Nowak L G, Sanchez-Vives M V, McCormick D A
Section of Neurobiology, Yale University School of Medicine, New Hayen, CT 06510, USA.
Cereb Cortex. 1997 Sep;7(6):487-501. doi: 10.1093/cercor/7.6.487.
Cortical neurons in vivo respond to sensory stimuli with the generation of action potentials that can show a high degree of variability in both their number and timing with repeated presentations as wells as, on occasion, a high degree of synchronization with other cortical neurons, including in the gamma frequency range of 30-70 Hz. Here we examined whether or not this variability may arise from the intrinsic mechanisms of action potential generation in cortical regular spiking, fast spiking and intrinsic burst-generating neurons maintained in vitro.

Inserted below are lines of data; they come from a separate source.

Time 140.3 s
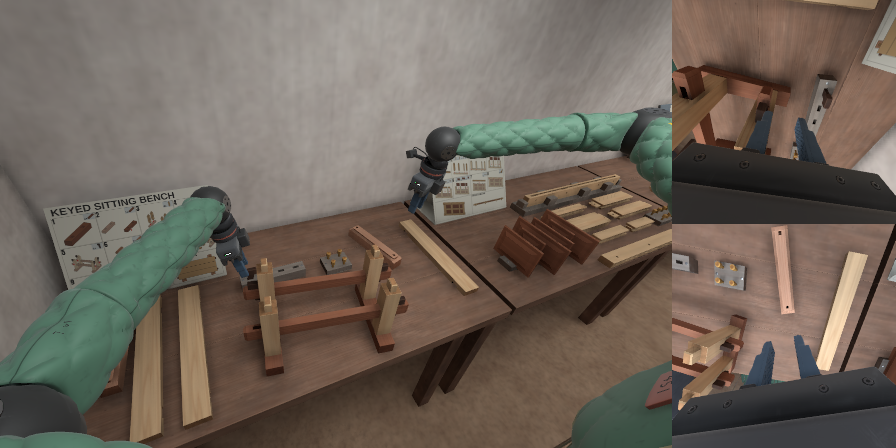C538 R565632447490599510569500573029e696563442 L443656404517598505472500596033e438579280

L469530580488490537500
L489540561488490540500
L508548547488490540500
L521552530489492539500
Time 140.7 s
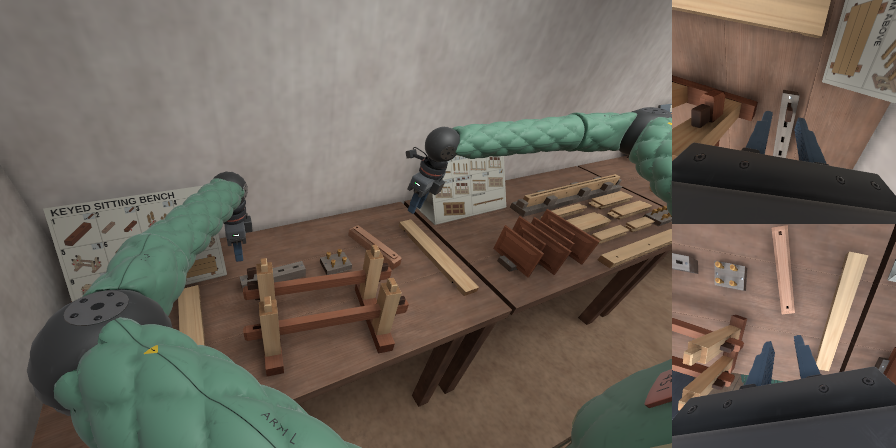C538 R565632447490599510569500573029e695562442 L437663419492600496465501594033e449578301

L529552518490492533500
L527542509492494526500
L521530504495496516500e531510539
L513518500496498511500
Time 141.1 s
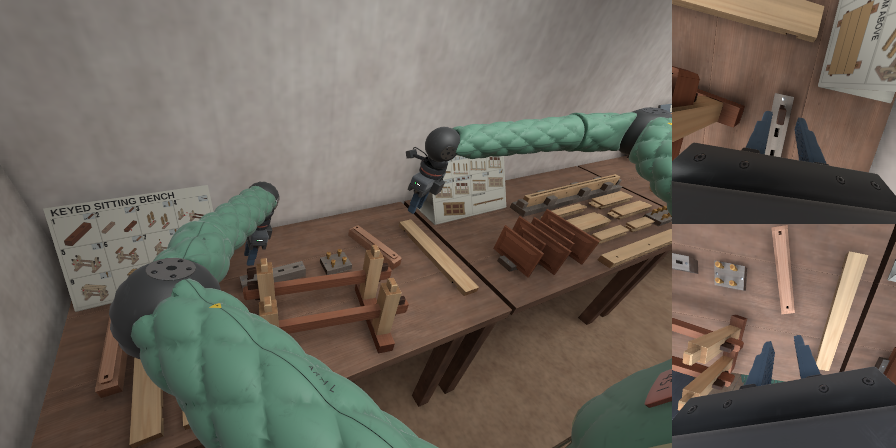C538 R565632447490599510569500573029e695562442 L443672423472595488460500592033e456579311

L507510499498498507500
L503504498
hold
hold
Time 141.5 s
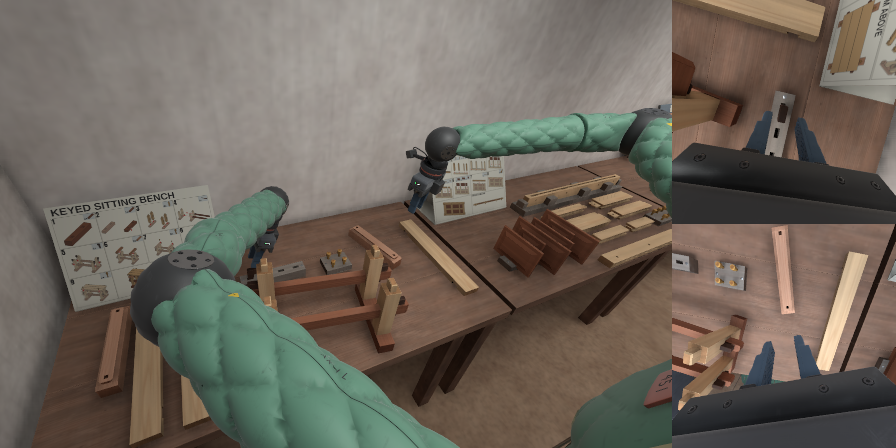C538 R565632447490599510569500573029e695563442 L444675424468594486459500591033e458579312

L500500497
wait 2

For this purpose, we performed intracellular recordings in slices of ferret visual cortex and activated these cells with the intracellular injection of various current waveforms. Some of these waveforms were derived from barrages of postsynaptic potentials evoked by visual stimulation recorded in vivo; others were artificially created and contained various amounts of gamma range fluctuations; finally, others consisted of swept-sinewave current (ZAP current) functions. Using such stimuli, we found that, as expected given the resistive and capacitive properties of cortical neurons, low frequencies have a larger effect on the membrane potential of cortical neurons than do higher frequencies. However, increasing the amount of gamma range fluctuations in a stimulus leads to more precise timing of action potentials. This suggests that different frequencies play different roles, low frequencies being efficient for depolarizing cells with high frequencies increasing the precision of action potential timing. In parallel to increases in temporal precision, the addition of higher frequency components increases the range of interspike intervals present in the action potential discharge. These results suggest that higher frequency components such as gamma range fluctuations may facilitate the generation of action potentials with a high temporal precision while at the same time exhibiting a high degree of variability in interspike intervals on single trials. This temporal precision may facilitate the use of temporal codes or the generation of precise synchronization for the transmission and analysis of information within cortical networks.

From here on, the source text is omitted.